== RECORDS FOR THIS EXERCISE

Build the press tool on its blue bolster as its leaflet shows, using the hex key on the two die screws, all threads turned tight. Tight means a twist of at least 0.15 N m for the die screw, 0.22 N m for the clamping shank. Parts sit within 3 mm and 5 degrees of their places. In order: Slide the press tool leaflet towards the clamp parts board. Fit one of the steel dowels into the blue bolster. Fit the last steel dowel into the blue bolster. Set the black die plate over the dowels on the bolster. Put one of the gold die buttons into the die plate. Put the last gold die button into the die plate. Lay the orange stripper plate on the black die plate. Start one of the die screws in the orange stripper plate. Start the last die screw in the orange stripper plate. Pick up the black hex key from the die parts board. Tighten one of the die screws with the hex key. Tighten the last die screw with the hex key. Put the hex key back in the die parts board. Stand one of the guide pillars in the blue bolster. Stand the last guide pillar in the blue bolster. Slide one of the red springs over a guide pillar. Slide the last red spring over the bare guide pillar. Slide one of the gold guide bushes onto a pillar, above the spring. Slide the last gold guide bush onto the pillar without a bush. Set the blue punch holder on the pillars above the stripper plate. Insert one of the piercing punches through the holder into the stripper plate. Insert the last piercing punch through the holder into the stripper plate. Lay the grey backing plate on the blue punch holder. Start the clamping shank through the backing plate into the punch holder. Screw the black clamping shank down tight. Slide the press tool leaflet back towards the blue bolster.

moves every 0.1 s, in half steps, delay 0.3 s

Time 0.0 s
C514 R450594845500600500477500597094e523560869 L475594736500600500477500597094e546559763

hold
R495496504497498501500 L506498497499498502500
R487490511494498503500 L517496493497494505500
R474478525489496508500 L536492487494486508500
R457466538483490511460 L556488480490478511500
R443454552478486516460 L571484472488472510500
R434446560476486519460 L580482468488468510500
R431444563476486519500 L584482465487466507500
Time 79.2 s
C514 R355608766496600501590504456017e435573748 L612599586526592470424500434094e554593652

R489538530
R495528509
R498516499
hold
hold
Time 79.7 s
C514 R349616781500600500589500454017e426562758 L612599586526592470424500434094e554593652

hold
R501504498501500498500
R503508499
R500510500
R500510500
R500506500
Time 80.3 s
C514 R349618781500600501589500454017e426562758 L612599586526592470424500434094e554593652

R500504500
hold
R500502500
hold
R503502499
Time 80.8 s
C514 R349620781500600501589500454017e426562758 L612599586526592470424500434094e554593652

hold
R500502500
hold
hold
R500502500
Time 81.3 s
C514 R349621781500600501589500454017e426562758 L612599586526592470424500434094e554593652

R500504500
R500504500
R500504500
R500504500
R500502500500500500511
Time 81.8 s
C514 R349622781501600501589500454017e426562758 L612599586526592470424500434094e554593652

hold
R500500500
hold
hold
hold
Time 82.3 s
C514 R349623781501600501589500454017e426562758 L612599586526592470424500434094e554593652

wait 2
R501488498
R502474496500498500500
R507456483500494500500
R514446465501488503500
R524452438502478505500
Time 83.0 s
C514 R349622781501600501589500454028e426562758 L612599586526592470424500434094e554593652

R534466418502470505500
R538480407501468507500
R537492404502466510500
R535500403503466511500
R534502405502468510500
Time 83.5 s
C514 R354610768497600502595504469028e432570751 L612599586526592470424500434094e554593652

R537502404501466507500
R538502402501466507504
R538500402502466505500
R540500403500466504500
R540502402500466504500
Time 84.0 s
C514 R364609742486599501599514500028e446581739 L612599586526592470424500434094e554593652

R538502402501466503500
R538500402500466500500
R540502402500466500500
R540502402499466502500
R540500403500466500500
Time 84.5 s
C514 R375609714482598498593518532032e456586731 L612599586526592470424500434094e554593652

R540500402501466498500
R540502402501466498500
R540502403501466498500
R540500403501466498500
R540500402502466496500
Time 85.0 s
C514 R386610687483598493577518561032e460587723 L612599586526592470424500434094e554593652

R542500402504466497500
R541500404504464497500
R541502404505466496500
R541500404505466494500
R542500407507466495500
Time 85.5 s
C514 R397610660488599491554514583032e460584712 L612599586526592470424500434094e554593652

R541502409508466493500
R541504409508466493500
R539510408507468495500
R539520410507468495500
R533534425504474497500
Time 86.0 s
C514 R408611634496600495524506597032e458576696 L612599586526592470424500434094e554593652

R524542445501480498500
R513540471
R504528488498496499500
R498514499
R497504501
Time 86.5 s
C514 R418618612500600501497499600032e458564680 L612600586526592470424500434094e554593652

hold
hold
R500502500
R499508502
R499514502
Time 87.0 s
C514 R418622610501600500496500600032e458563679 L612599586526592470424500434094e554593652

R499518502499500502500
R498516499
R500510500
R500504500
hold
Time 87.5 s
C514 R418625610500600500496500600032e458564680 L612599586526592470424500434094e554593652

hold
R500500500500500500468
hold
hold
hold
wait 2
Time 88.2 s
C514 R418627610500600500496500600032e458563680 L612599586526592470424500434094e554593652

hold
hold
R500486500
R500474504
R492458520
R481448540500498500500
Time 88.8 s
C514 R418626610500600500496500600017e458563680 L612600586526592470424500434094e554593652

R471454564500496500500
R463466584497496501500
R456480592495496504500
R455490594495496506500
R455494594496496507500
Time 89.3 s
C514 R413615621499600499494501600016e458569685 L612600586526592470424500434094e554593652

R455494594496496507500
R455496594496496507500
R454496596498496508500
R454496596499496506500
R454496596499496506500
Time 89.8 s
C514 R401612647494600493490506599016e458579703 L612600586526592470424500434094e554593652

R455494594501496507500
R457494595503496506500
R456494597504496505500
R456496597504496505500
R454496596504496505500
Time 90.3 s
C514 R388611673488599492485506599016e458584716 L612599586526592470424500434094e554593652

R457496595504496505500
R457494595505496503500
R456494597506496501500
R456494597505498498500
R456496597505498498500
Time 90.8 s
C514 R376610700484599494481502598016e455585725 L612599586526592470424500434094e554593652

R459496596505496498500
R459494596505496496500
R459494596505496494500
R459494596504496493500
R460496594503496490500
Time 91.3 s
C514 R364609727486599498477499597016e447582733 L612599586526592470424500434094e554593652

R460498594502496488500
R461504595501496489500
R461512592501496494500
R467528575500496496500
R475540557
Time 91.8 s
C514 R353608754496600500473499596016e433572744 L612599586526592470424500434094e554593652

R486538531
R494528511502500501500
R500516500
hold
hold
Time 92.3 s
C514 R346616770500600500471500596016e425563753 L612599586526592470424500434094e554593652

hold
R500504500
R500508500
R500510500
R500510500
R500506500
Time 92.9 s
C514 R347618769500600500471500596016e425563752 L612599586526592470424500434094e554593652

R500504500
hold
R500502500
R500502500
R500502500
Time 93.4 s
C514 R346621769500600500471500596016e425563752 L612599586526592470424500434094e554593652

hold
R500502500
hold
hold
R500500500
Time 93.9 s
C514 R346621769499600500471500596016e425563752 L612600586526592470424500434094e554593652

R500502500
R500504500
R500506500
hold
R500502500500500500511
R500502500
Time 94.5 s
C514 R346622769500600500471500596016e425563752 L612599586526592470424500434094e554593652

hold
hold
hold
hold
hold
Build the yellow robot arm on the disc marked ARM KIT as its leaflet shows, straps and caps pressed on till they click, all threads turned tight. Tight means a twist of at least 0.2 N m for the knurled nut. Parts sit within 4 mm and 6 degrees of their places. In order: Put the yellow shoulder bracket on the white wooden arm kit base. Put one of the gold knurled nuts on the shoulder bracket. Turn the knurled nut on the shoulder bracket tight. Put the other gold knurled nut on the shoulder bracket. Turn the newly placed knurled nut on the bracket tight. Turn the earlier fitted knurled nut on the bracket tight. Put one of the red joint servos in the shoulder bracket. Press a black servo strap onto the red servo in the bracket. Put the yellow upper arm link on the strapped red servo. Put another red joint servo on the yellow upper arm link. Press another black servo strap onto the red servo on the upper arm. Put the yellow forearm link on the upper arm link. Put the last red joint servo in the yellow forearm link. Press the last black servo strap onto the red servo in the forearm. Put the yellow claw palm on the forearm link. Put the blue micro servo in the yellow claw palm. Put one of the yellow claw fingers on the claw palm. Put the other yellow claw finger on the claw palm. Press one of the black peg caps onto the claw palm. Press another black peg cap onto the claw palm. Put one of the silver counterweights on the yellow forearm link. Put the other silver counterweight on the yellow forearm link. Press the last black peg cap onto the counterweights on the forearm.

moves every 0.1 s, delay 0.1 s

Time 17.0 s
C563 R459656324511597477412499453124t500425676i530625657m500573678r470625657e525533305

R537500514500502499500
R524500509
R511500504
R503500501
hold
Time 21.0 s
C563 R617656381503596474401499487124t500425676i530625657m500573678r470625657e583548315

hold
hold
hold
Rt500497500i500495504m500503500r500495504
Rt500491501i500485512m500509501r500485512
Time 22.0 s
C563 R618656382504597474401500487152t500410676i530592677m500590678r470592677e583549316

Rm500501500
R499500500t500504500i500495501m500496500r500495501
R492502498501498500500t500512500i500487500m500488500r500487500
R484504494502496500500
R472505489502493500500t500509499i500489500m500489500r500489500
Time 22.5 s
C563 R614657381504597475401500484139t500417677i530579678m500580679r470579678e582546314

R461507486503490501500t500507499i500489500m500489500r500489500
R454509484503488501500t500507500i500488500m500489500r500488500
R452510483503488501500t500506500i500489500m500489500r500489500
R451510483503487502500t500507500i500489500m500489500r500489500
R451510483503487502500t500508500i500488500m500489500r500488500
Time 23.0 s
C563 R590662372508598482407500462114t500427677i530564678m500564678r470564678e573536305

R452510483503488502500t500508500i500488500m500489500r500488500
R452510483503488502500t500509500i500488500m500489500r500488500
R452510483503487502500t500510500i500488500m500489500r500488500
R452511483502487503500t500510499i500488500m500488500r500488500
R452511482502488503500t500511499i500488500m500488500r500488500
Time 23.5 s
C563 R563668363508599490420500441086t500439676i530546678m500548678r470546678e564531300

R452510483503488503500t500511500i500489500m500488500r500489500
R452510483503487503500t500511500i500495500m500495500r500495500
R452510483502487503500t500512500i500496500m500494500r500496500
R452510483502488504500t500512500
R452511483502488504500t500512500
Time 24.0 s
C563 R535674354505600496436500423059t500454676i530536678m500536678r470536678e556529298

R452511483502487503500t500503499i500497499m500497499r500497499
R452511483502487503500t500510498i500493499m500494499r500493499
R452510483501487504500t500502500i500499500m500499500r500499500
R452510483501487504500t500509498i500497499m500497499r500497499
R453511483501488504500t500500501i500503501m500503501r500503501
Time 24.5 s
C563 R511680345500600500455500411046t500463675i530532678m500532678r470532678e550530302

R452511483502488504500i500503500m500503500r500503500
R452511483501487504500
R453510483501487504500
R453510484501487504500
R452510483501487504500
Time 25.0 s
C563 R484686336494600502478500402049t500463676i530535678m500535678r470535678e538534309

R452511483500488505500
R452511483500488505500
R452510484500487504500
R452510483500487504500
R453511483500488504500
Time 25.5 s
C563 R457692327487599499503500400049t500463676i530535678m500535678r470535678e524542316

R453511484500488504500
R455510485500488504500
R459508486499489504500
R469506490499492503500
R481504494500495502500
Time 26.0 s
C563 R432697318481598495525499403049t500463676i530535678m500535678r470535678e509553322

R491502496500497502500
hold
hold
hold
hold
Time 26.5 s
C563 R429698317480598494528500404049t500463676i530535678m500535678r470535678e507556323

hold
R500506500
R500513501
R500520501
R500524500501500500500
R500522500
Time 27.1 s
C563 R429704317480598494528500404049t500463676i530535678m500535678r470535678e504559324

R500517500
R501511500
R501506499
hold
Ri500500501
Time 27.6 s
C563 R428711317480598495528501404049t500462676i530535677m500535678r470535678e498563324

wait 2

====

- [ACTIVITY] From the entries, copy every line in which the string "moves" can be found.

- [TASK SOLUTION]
moves every 0.1 s, in half steps, delay 0.3 s
moves every 0.1 s, delay 0.1 s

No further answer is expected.